応接間に通りかかった姫騎士が、手に洗濯物の入った籠を抱えて足を止める。
「獣人は臭いに敏感ですから、どちらがかかりやすいかといえば人間ですよ」
「すぐフォーレンってわかって避けるんだよね? かかったのもノームの剣だけだったって」
ブランカの確認に頷くと、金羊毛はさらに落ち込んでしまった。
ちなみにブランカとシアナスが持っている洗濯物は、浴槽と排水設備のあるお風呂場で洗った旅装。
魔女に汚れ落ちのいい洗濯石鹸を貰ったそうで、今日は洗濯をすると言っていた。
妖精の守護者としての仕事の中に魔女の里での手伝いもあり、シアナスも魔女たちと親しくなってるようだ。

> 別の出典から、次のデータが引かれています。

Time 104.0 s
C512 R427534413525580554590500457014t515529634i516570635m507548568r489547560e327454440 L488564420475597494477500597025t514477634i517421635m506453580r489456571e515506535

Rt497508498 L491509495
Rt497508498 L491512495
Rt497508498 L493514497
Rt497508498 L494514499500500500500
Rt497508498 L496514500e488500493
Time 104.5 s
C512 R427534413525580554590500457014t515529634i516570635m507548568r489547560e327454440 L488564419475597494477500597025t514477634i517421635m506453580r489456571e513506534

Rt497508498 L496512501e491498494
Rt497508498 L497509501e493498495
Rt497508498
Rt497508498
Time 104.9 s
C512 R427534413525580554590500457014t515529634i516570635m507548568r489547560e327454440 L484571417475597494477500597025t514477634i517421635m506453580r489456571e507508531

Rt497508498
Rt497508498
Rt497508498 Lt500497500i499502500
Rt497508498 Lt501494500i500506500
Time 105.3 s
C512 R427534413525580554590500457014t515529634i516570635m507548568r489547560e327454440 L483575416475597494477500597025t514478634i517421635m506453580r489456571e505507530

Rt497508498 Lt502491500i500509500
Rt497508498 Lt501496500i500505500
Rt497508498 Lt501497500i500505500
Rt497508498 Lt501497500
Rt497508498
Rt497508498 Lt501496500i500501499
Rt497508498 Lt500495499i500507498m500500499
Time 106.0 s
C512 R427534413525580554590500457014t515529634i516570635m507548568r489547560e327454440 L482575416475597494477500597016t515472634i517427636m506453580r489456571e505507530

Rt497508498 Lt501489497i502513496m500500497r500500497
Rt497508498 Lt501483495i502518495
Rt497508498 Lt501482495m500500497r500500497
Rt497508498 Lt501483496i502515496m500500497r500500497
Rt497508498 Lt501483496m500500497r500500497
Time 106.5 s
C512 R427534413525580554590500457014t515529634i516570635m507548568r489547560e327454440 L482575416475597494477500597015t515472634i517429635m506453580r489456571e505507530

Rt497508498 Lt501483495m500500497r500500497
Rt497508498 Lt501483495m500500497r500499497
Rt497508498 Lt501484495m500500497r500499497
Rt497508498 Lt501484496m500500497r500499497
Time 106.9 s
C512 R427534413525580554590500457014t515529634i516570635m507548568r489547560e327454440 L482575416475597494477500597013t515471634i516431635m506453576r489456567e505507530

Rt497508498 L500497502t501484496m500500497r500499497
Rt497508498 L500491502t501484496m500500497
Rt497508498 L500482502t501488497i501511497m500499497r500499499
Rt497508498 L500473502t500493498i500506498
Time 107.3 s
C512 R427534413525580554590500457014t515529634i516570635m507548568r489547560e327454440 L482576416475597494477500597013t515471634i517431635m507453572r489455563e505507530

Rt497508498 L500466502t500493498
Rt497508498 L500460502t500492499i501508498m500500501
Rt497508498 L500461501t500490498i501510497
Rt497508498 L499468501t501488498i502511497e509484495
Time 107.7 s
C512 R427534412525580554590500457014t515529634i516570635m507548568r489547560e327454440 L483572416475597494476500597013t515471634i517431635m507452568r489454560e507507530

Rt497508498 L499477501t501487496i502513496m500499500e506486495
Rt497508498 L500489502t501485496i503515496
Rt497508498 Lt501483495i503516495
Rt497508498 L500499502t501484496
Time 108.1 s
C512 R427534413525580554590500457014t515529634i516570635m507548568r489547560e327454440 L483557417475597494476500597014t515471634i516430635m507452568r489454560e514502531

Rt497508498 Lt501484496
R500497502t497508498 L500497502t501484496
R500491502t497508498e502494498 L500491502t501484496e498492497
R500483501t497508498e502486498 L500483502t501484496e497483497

「僕としては罠にどっちがかかっても良かったんだけど。人間の後にかかった獣人が、強情な割に手は出してこなかったんだよね」
金羊毛はさらにがっくりする姿に、姫騎士は同情の目を向けて去る。
つまらなさそうに尻尾を振っていたグライフは、前足をお腹の下に折り畳んで吐き捨てた。
「誰もかれも回りくどいことよ」
「お前は乱暴すぎんだよ」
「ほざけ。俺は肉体的にわかりやすく優劣をつけるにすぎん。心を捻じ曲げて弄ぶ妖精とは違う」
「何偉そうに言ってんだよ! お前は戦場乱すただの愉快犯だろ!」
喧嘩を始めてしまったアルフとグライフを横目に、エックハルトがこそこそ聞いて来る。
「あのグリフォンに、戦場来ないよう言えませんかねぇ?」
「今は怪我してるから大人しいと思うけど」
「フォーさん、その手負いの状態でエフェンデルラントの王都襲ったのよ?」
ウラに言われて、グライフの怪我が安心材料にならないことがわかる。
「回復が早い…………」
「うん、幻象種は人間より回復早いらしいよ」
精神体の部分があるかららしい。
鳥は羽根が折れたら治らないけど、グライフは治るから飛べなくなることもない。
「それとアルフが色んな薬を作れるらしいから、時間さえあれば完全回復できるんだって」
「え、妖精王のお力で回復してるのにあれっすか?」
エルマーが口喧嘩をしてるグライフを不躾に指差してウラに小突かれる。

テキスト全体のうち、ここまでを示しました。